- Film poster
- Directed by: Lucy Kerr
- Written by: Lucy Kerr;
- Starring: Rachel Alig; Miriam Spumpkin; Deragh Campbell;
- Production company: Conjuring Productions
- Distributed by: Factory 25
- Release date: August 2023 (Locarno);
- Running time: 73 minutes
- Country: United States
- Language: English

= Family Portrait (2023 film) =

2023 film directed by Lucy Kerr

Family Portrait is a 2023 drama film directed by Lucy Kerr (in her directorial debut), starring Deragh Campbell, Rachel Alig, Miriam Spumpkin, Katie Folger, and Chris Galust. It follows a family that gets together somewhere in Texas to have their photograph taken for a Christmas card.

==Cast==
- Rachel Alig as Annabelle
- Miriam Spumpkin as Sally
- Deragh Campbell as Katy
- Katie Folger as Grace
- Chris Galust as Olek
- Vanessa Cedotal as Maria

==Release==
Family Portrait premiered in Switzerland in 2023 as part of the Locarno Film Festival.

===Critical reception===
On the review aggregator website Rotten Tomatoes, 96% of 23 critics' reviews are positive. On Metacritic, the film has a weighted average score of 72 out of 100 based on 7 critics, which the site labels as "generally favorable" reviews.

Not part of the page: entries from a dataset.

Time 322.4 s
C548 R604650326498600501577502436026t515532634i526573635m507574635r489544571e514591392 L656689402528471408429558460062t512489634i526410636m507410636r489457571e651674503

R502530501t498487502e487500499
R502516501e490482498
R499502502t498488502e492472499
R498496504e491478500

Carlos Aguilar of Variety gave the film a highly positive review, calling it "unnerving" and noting that "Kerr exhibits a deft control over her visually economical, experimental leaps." Brian Tallerico, writing for RogerEbert.com, gave the film 3 stars out of 4, calling it a "unique, confidently made film that very purposefully plays more like a dream than realism." William Repass of Slant Magazine praised the film's "atmosphere of dread."